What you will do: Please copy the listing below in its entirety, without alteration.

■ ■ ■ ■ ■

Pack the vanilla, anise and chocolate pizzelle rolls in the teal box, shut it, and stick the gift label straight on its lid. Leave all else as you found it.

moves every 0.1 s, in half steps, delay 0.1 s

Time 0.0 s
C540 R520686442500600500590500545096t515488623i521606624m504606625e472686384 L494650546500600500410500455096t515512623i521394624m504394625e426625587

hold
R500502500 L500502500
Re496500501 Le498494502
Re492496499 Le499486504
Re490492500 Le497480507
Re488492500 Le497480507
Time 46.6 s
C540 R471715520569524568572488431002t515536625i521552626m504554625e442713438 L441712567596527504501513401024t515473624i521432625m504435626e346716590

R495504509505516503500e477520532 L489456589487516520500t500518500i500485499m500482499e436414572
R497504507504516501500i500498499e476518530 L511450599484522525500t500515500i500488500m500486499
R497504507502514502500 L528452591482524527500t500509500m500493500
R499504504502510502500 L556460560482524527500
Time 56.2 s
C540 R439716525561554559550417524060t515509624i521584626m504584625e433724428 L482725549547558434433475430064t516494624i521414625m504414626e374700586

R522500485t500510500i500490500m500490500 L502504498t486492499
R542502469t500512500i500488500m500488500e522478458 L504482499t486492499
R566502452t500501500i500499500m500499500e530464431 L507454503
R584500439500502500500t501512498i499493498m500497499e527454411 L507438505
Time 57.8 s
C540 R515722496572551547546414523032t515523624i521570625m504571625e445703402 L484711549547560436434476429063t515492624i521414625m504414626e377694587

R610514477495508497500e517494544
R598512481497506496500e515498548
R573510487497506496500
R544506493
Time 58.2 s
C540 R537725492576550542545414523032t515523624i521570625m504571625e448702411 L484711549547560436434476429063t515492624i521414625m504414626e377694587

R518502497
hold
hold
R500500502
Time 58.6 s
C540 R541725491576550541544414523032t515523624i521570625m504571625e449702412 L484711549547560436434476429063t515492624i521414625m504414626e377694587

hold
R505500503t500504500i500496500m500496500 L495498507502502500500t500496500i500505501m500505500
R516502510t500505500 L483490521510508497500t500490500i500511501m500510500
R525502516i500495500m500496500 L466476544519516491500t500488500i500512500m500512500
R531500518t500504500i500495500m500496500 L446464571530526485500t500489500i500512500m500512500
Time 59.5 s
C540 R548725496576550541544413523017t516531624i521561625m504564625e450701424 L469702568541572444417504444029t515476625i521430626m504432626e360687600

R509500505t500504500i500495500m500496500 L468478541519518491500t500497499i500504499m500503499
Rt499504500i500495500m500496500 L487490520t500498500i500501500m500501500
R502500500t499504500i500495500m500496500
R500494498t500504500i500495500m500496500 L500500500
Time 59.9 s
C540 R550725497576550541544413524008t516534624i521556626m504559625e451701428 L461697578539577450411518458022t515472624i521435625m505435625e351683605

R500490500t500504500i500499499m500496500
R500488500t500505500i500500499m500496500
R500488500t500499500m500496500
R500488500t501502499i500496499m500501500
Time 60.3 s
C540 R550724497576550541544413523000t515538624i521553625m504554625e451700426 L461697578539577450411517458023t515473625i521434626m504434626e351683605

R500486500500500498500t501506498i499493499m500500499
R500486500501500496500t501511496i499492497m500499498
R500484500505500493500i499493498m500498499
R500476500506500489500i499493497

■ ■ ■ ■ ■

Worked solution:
Pack the vanilla, anise and chocolate pizzelle rolls in the teal box, shut it, and stick the gift label straight on its lid. Leave all else as you found it.

moves every 0.1 s, in half steps, delay 0.1 s

Time 0.0 s
C540 R520686442500600500590500545096t515488623i521606624m504606625e472686384 L494650546500600500410500455096t515512623i521394624m504394625e426625587

hold
R500502500 L500502500
Re496500501 Le498494502
Re492496499 Le499486504
Re490492500 Le497480507
Re488492500 Le497480507
Time 46.6 s
C540 R471715520569524568572488431002t515536625i521552626m504554625e442713438 L441712567596527504501513401024t515473624i521432625m504435626e346716590

R495504509505516503500e477520532 L489456589487516520500t500518500i500485499m500482499e436414572
R497504507504516501500i500498499e476518530 L511450599484522525500t500515500i500488500m500486499
R497504507502514502500 L528452591482524527500t500509500m500493500
R499504504502510502500 L556460560482524527500
Time 56.2 s
C540 R439716525561554559550417524060t515509624i521584626m504584625e433724428 L482725549547558434433475430064t516494624i521414625m504414626e374700586

R522500485t500510500i500490500m500490500 L502504498t486492499
R542502469t500512500i500488500m500488500e522478458 L504482499t486492499
R566502452t500501500i500499500m500499500e530464431 L507454503
R584500439500502500500t501512498i499493498m500497499e527454411 L507438505
Time 57.8 s
C540 R515722496572551547546414523032t515523624i521570625m504571625e445703402 L484711549547560436434476429063t515492624i521414625m504414626e377694587

R610514477495508497500e517494544
R598512481497506496500e515498548
R573510487497506496500
R544506493
Time 58.2 s
C540 R537725492576550542545414523032t515523624i521570625m504571625e448702411 L484711549547560436434476429063t515492624i521414625m504414626e377694587

R518502497
hold
hold
R500500502
Time 58.6 s
C540 R541725491576550541544414523032t515523624i521570625m504571625e449702412 L484711549547560436434476429063t515492624i521414625m504414626e377694587

hold
R505500503t500504500i500496500m500496500 L495498507502502500500t500496500i500505501m500505500
R516502510t500505500 L483490521510508497500t500490500i500511501m500510500
R525502516i500495500m500496500 L466476544519516491500t500488500i500512500m500512500
R531500518t500504500i500495500m500496500 L446464571530526485500t500489500i500512500m500512500
Time 59.5 s
C540 R548725496576550541544413523017t516531624i521561625m504564625e450701424 L469702568541572444417504444029t515476625i521430626m504432626e360687600

R509500505t500504500i500495500m500496500 L468478541519518491500t500497499i500504499m500503499
Rt499504500i500495500m500496500 L487490520t500498500i500501500m500501500
R502500500t499504500i500495500m500496500
R500494498t500504500i500495500m500496500 L500500500
Time 59.9 s
C540 R550725497576550541544413524008t516534624i521556626m504559625e451701428 L461697578539577450411518458022t515472624i521435625m505435625e351683605

R500490500t500504500i500499499m500496500
R500488500t500505500i500500499m500496500
R500488500t500499500m500496500
R500488500t501502499i500496499m500501500
Time 60.3 s
C540 R550724497576550541544413523000t515538624i521553625m504554625e451700426 L461697578539577450411517458023t515473625i521434626m504434626e351683605

R500486500500500498500t501506498i499493499m500500499
R500486500501500496500t501511496i499492497m500499498
R500484500505500493500i499493498m500498499
R500476500506500489500i499493497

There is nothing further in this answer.